The variables that we'll be utilizing in this analysis are both categorical, meaning we'll complete our analysis using a Chi-Squared test. We can start out by reading in the data we've received, in matrix form so that it's suited for the the Chi-Squared function.
```{r}
Grade_df <- matrix(c(31, 43, 51, 69, 57, 49), nrow = 2, byrow = TRUE)
# Row and column names
rownames(Grade_df) <- c("Healthy snack", "Unhealthy snack")
colnames(Grade_df) <- c("6th grade", "7th grade", "8th grade")
print(Grade_df)
```
With our matrix defined, we can plug it into the `chisq.test()` function.
```{r}
chisq.test(Grade_df)
```
Given our significance level is set to 0.05, the p-value we've received from our analysis shows that our results are indeed statistically significant meaning we can reject the null.
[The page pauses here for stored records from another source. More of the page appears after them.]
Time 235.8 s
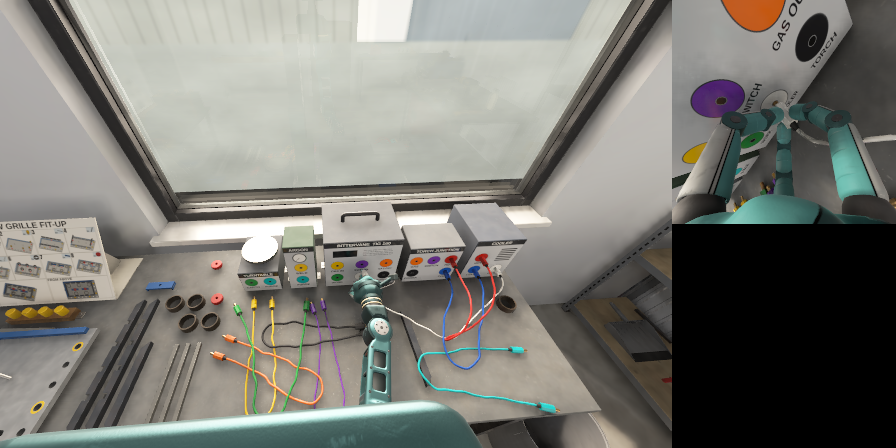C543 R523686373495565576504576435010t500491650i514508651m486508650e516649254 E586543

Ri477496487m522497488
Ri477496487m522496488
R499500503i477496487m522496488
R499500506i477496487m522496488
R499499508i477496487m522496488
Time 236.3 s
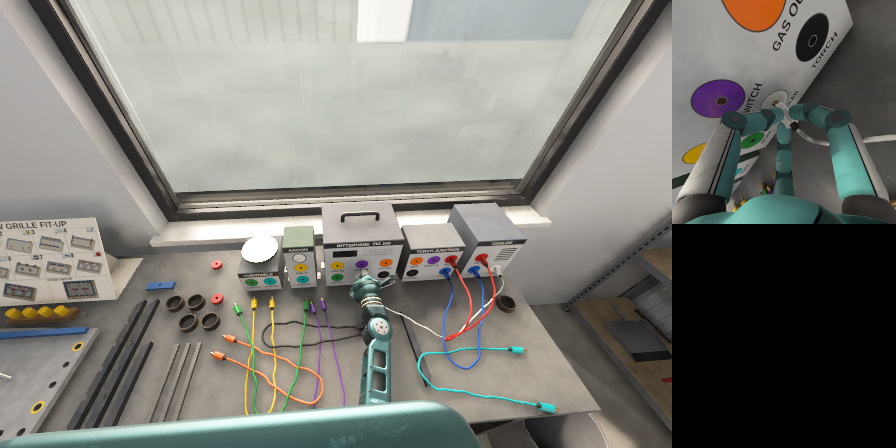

Under these circumstances, the proportion of students who choose a healthy snack *is* affected by grade level.
# Question 7
**Per-pupil costs (in thousands of dollars) for cyber charter school tuition for school districts in three areas are shown. Test the claim that there is a difference in means for the three areas, using an appropriate test. What is the null hypothesis? Which test should we use? What is the conclusion?**
H0: The 3 districts have *equal* average tuition
HA: The 3 districts have *non-equal* average tuition
In this case, because we are comparing 3 separate mean values, we will be using an Anova test. The first step would be to read in our data into a data frame reflective of the figure we were provided.
```{r}
Area1 <- c(6.2, 9.3, 6.8, 6.1, 6.7, 7.5)
Area2 <- c(7.5, 8.2, 8.5, 8.2, 7.0, 9.3)
Area3 <- c(5.8, 6.4, 5.6, 7.1, 3.0, 3.5)
Area_df <- data.frame(Area1, Area2, Area3)
Area_anova_df <- pivot_longer(Area_df, c(Area1, Area2, Area3), names_to = "Area", values_to = "tuition")
print(Area_anova_df)
```
With the last function in the code chunk above, we've created a data frame capable of being utilized in the Anova function `aov()`. We can use this function to test the hypothesis we've previously defined.
```{r}
Area_aov <- aov(tuition ~ Area, data = Area_anova_df)
summary(Area_aov)
```
Our new p-value is equal to 0.00397. Given that result, we are capable of rejecting the null up to a significance level of 0.01 or α = 0.01 meaning that mean tuition varies in at least one of the 3 schools.